Each of these points tells us how far to move along the x-axis and the y-axis. To visualize this, consider the coordinate plane as a map. The numbers tell you exactly where to "land" on this map. Understanding coordinates is essential for locating points in geometry and solving problems like finding midpoints.

A line segment is a part of a straight line that is "trapped" between two endpoints. Unlike a line, which extends infinitely in both directions, a line segment stops at its endpoints. In this exercise, the line segment connects the two coordinates

• (-4, 4) and
• (2, 0).

Think of it as drawing a straight path between two dots on a piece of paper. The line segment is that straight path. It is important to know that line segments have a definite length, unlike lines. In mathematics, line segments are often used to explore distance, midpoints, and division of space.

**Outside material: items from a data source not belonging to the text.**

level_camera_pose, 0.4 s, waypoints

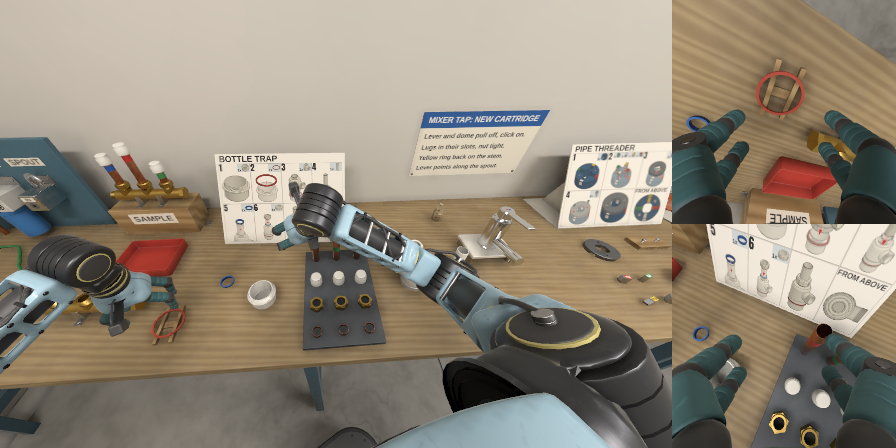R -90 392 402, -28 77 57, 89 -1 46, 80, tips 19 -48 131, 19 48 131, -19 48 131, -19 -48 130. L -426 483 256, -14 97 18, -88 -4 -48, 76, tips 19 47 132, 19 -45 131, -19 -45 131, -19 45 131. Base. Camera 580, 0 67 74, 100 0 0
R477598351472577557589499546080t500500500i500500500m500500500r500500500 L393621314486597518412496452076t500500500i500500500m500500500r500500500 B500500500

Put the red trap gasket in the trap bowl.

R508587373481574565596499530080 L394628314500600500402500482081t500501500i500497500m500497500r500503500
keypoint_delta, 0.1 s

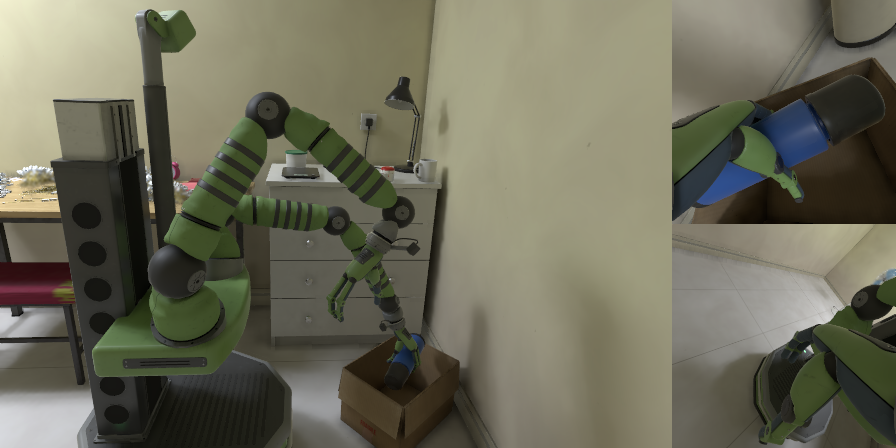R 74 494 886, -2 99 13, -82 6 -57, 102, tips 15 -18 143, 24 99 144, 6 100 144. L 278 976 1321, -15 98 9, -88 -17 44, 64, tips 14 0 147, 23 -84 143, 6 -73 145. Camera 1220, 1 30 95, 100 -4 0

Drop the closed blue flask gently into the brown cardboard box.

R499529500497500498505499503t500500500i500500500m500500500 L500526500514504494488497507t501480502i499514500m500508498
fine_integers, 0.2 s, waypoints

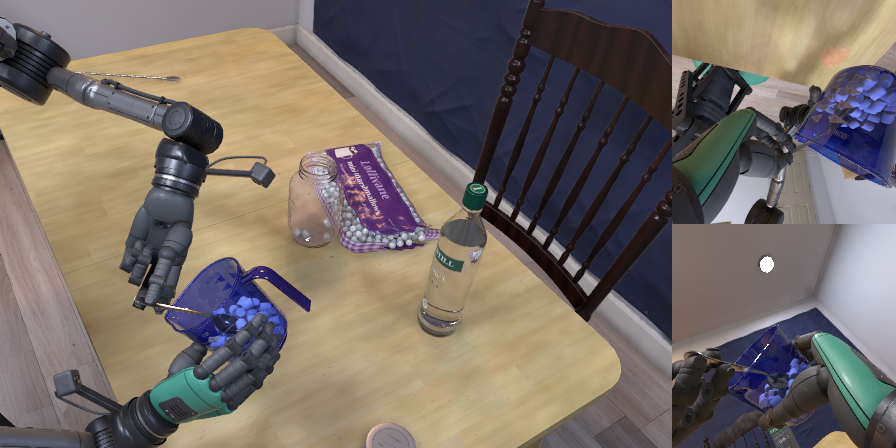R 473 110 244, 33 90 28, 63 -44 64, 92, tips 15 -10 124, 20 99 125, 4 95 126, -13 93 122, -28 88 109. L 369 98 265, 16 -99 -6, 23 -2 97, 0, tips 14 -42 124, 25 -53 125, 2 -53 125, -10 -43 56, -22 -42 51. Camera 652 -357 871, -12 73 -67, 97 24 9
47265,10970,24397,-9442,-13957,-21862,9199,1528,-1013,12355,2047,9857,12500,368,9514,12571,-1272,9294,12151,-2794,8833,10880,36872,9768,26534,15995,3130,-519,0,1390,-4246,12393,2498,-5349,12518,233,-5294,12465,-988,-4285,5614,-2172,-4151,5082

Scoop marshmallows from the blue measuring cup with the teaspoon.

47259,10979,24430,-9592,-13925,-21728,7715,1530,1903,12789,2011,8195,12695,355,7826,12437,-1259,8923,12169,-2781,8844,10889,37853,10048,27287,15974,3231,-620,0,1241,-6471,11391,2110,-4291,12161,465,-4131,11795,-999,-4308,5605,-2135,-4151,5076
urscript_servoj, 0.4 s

Endpoints are the "stops" on each end of a line segment. They define where the segment begins and ends. In our problem, the endpoints given are

• (-4, 4)
• and (2, 0).

Endpoints are crucial in various geometry problems, including calculating distances and finding midpoints. Think of endpoints as the borders of your journey on a line segment. Knowing their positions, we apply the midpoint formula to determine the center point on that journey. For example, in our task, these endpoints help us use the formula to find the midpoint at (-1, 2). Endpoints give precise boundaries, helping us make calculations accurately and effectively.